Sisi-mania: first royal celebrity celebrated in cinemas and on Netflix

She has been described as a Habsburg pop star, the first royal celebrity, the earliest example of a media shamed woman, and a long undiscovered 19th-century feminist icon.

Elisabeth, Empress of Austriais now being revived for the modern age with two new feature films, two television series, including a Netflix biopic, and a novel.

The newest of them, Corsage, which opened in German cinemas on Thursday and premiered in Cannes in May, has shocked some critics by the departure of the traditionally romantic image of the Empress into a darker psychological examination. Her suffering from the constraints of court life is embodied in the title. Scenes described as “painful to watch” show Sisi, played by Vicky Krieps, strapped into her tiny corset and insisting that her maids, whose hands are raw from trying, keep tightening it. The film opens on her 40th birthday in 1877, as she struggles to keep up with the expectation that she must always remain youthful — fed a diet of orange slices and beef broth — the film ends with a reportedly shocking scene, which critics have said worthy of Quentin Tarantino.

The TV series Sisi, on the other hand, is a bleak portrait of her rambunctious marriage to Emperor Franz Joseph and her brutal exploitation by the Habsburgs as a fine figurehead who saw in her only a producer of a suitable heir to the throne. Well received so far, it has caused a stir with its candid portrayal of her sexuality.

A still from Sisi
Gloomy portrait: Sisi. Photo: RTL+

Sisi, as she was more widely known, was most famously embodied in a hugely popular 1950s television trilogy by German-Austrian actress Romy Schneider. Schneider also later starred as a more mature princess in a 1972 film by Luchino Visconti about her close friend, the gay, eccentric King Ludwig II of Bavaria. The actress later complained, “Sisi sticks to me like oatmeal.”

A Bavarian princess before she was designated as a suitable future wife for Franz Joseph and married him at the age of 16, had four children, before being murdered at the age of 60 by an Italian anarchist, Sisi famously opposed the limitations of Habsburg court life. Dominique Devenport, who stars in the series Sisi, which is streamed on RTL+ in Germany, has said the character “works” as a recognizable figure because of her strong female story. “She asks the questions people are asking themselves today,” she told German media. “How do I stay true to myself, what decisions do I have to make, how do I meet the expectations that everyone has of me?”

The Netflix series The Empress is slated to release in the fall and is expected to partner with its rivals to help spark a new interest in the aristocrat, which is somewhat predictable compared to the late Princess Diana. Parallels have been drawn between Corsage, created by Austrian filmmaker Marie Kreutzer, and director Pablo Larrain’s 2021 historical fiction drama, Spencerabout Diana’s tormented life.

The Süddeutsche Zeitung praised Kreutzer for turning the sugary image of Sisi upside down, showing her she masturbated in the bath, smoked, gave the finger to courtiers, took heroin to calm her nerves and made her husband an asshole. mentioned. “Kreuzter has produced a shock therapy,” the critic wrote. He praises her for “liberating” Sisi from a “Romyschneiderization, which Romy Schneider himself would have approved first”.

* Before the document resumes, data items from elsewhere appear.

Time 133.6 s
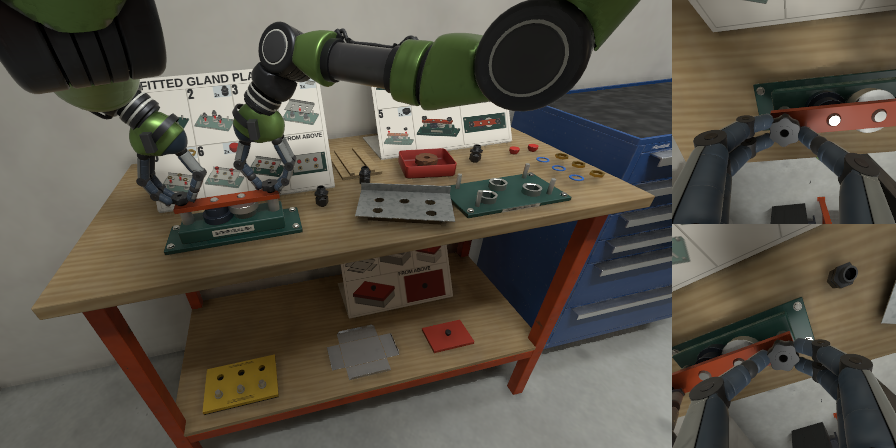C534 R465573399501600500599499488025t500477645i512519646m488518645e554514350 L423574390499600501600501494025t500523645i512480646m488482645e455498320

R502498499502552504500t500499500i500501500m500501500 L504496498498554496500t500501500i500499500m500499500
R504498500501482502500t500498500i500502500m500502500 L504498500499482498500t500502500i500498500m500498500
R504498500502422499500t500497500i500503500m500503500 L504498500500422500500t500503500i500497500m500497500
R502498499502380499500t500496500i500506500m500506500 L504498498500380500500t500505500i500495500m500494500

A Karen Duve novel, due out in September, is expected to flesh out yet another side of her character: a radiant fighter and dressage rider. Duve has described Sisi as an “undiscovered feminist icon”.

Sisic
‘She asks the questions people ask themselves today’: a photo shoot on the set of Sisi. Photo: RTL+

The Hofburg and Schönbrunn palaces in Vienna, where Sisi lived, have long been strong tourist magnets for those who wanted to follow her trail. Her exercise rings and pommel horse, on which she reportedly worked excessively on a daily basis, are among the main attractions, while her face adorns everything from chocolate boxes to opera glasses. Sisi’s story recently turned out to be a blockbuster in the German-speaking world as stage musical, Elisabeth, which reached an audience of 10 million spectators between 1992 and 2019, but never made it to the English-language stage. It has spawned a particularly strong cult following in Japan, where it has been performed.

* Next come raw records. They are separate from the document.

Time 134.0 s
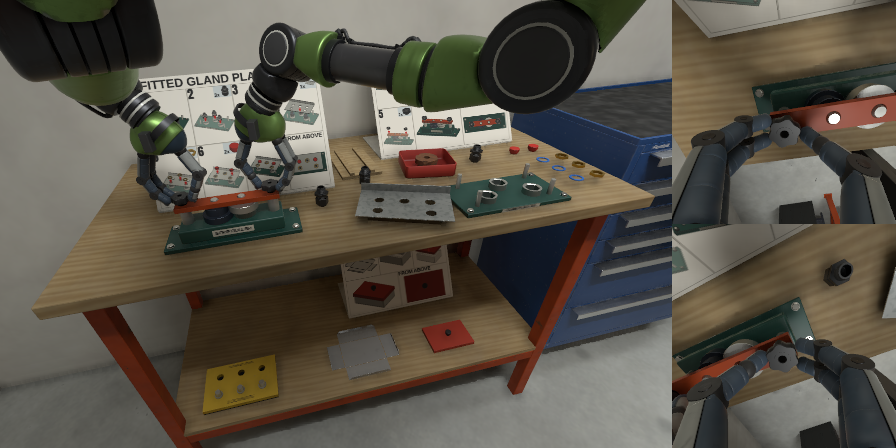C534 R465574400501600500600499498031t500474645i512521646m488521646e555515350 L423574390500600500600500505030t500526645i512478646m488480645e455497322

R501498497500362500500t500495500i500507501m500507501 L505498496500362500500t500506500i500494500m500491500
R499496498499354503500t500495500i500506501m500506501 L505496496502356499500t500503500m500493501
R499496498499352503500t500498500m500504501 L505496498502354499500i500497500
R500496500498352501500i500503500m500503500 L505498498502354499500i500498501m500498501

But Austrian commentator Hans Rauscher has said the repeated revival of the Sisi story has a more sinister appeal. At first glance, he wrote in Der Standard, it is “the fascination of a beautiful young woman, the empress of a European empire,” but in reality, he said, it is rather the more mundane tale of “an overwhelmed teenager who married her cousin, a pedantic bastard, who infected her with an STD at 16.” He describes the new recordings as “spicier, but just as unpalatable” as Romy Schneider’s images, suggesting that the interest in Sisi is far too has to do with characteristics that she exhibited that Austrians have to deal with “depressed, obedience over freedom, neurotic” which, he said, “may explain the Sisi cult”.